Benjamin v. Delahay, 3 Ill. 574, 2 Scam. 574 (1840)

Dec. 1840 · Illinois Supreme Court
3 Ill. 574, 2 Scam. 574

Charles Benjamin, plaintiff in error, v. Mark W. Delahay, defendant in error.

Error to Scott.

Where a written instrument upon which an action is brought, is set out, in hcec verba, in the declaration, it is unnecessary to file a copy of the same with the declaration.

This cause was heard in the Scott Circuit Court, at the October term, 1839, before the Hon. Samuel H. Treat and a jury. Verdict and judgment were rendered for the plaintiff for $ 1037,87. The defendant brought the cause to this Court by writ of error.

J. Lamborn, for the plaintiff in error.

M. McConnel and J. A. McDougall, for the defendant in error.

Treat, Justice,

delivered the opinion of the Court: (1)

This was an action of covenant brought on a bond for the payment of money.

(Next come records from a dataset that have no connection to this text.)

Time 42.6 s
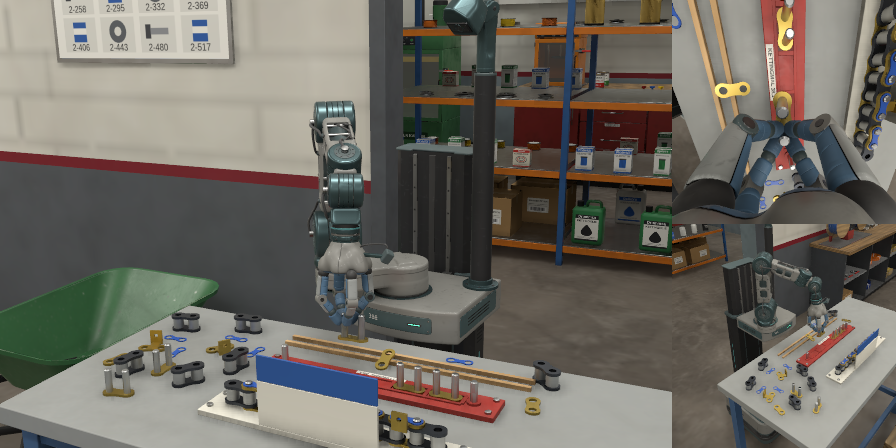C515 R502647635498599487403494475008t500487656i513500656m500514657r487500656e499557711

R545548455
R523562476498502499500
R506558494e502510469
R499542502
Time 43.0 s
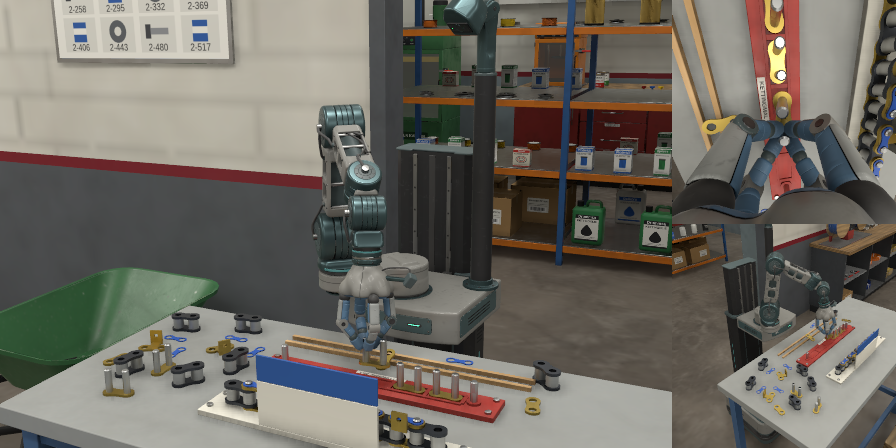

The bond is set out, in /tree verba, in both counts of the declaration. ■

Previous to the trial in the Court below, the defendant moved the Court for a continuance of the cause, on the ground that no copy of the bond sued on had been filed. The motion was overruled, a trial had, and judgment rendered for the plaintiff.

The defendant now assigns for error the decision of the Court in overruling the motion for a continuance.

The sixth section of the practice act requires the plaintiff to file with his declaration, a copy of the instrument on which suit is brought, ten days before the Court, at which the process is returnable; and in default thereof, the Court shall continue the cause, on the application of the defendant, at the costs of the plaintiff. (2)

The object of this requisition is, that the defendant may be notified of the particular demand sought to be recovered.

The Court is of the opinion, that that object is as fully attained by a literal description of the instrument in the declaration, as by the filing of a detached copy; and that in this case the statute has been substantially complied with.

The judgment is therefore affirmed, with costs.

Judgment affirmed.

Note. See The People v. Pearson, 1 Scam. 458, 473.